Rub the entire garlic glove over the toasted open face portion of the loaf
Sprinkle with salt if desired
Top with sliced tomatoes, followed by slices of fresh mozzarella
Sprinkle with dried oregano
Place on a baking sheet and bake at 375 degrees for 8-10 minutes.
Posted by Jennifer (the student)
This recipe is simple to make. It is filling and healthy. Every time I make this dish I feel like I am having a treat. Usually I make a Banana Scramble once or twice a week. It can be topped with nuts, berries or even chocolate chips.
6 Tbsp Rolled Oats (I buy bulk oatmeal)
4 Tbsp Almond Milk (or any other non-dairy milk)
2 Tbsp Peanut Butter (I use creamy)
2 tsp Coconut (finely shredded & unsweetened)
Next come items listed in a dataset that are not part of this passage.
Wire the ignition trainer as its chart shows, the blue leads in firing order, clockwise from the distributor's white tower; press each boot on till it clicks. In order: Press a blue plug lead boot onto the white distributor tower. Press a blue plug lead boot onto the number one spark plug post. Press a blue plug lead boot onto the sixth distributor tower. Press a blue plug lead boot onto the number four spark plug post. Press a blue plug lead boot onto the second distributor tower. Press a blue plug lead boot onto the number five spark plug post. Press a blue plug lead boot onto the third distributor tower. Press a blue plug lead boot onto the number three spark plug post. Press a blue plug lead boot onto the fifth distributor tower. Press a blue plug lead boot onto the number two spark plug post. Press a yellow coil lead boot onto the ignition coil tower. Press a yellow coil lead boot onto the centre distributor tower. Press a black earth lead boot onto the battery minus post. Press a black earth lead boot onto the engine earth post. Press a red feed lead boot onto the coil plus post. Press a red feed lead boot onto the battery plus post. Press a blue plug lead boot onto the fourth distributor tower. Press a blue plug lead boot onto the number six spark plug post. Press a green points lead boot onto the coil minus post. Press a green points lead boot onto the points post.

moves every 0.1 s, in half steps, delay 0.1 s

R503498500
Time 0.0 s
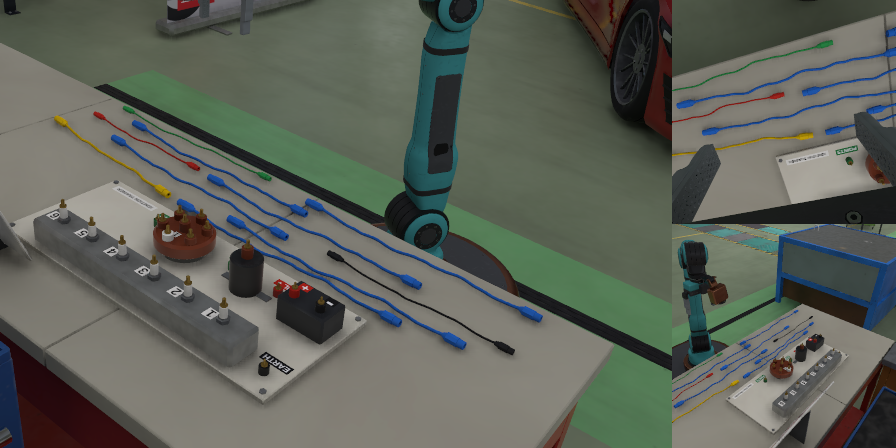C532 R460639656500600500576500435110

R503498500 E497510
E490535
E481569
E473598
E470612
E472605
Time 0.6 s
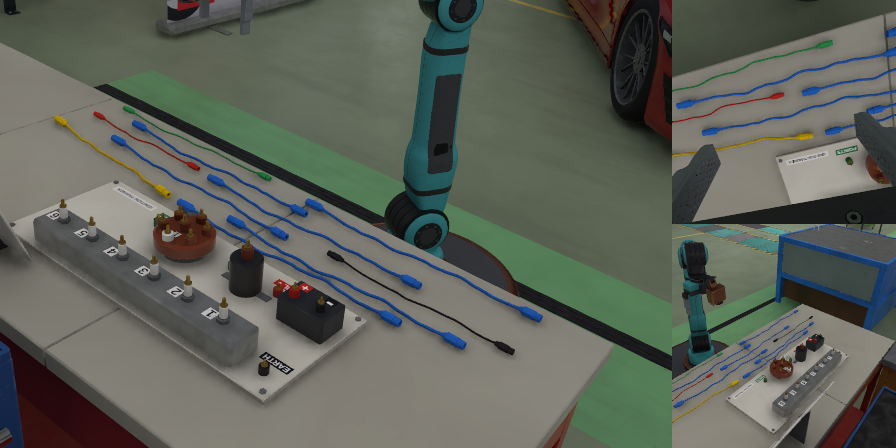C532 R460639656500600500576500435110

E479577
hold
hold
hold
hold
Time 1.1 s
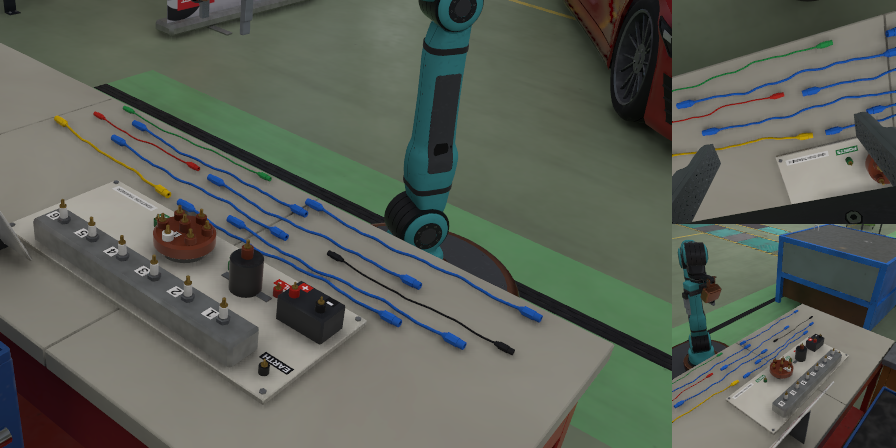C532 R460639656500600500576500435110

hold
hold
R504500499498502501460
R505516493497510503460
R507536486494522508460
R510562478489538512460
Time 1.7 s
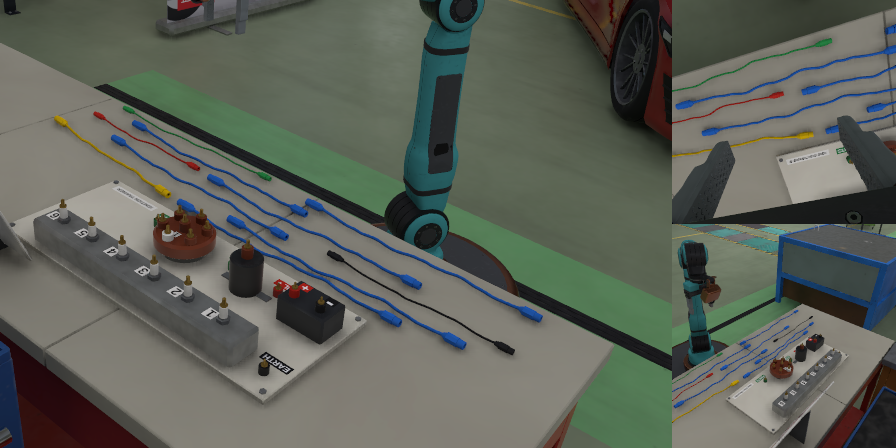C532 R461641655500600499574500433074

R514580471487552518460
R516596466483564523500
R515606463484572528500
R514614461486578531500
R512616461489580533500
2 tsp Honey or Agave or Maple Syrup
½ tsp cinnamon
Pinch of nutmeg
Pinch of salt
Vegan Butter (Earth Balance)
Mix all ingredients together and mash in bananas with a fork. Preheat pan to medium to medium-high, coat with a small amount of vegan butter. Cook 3 minutes and then gently fold over and cook another 3 minutes, should be lightly browned.
This makes 2 large servings.
Posted by Jennifer (the RD)
This recipe is a spin off of the chocolate tofu pudding I have been making for my friends and also in my vegetarian lifestyle course. I wanted to try something different. I had a craving for the almond jello (you may have tried it at a Chinese restaurant) that my mom usually makes since it was absent from our Christmas menu this year for some reason. So, I decided to try to do an almond tofu pudding!
1 block silken tofu, drained
3 TB regular, almond, or soy milk
½ cup sugar
2 ½ tsp. almond extract
Chopped almonds as garnish, optional
Blend first 4 ingredients together until smooth. Garnish with almonds and enjoy.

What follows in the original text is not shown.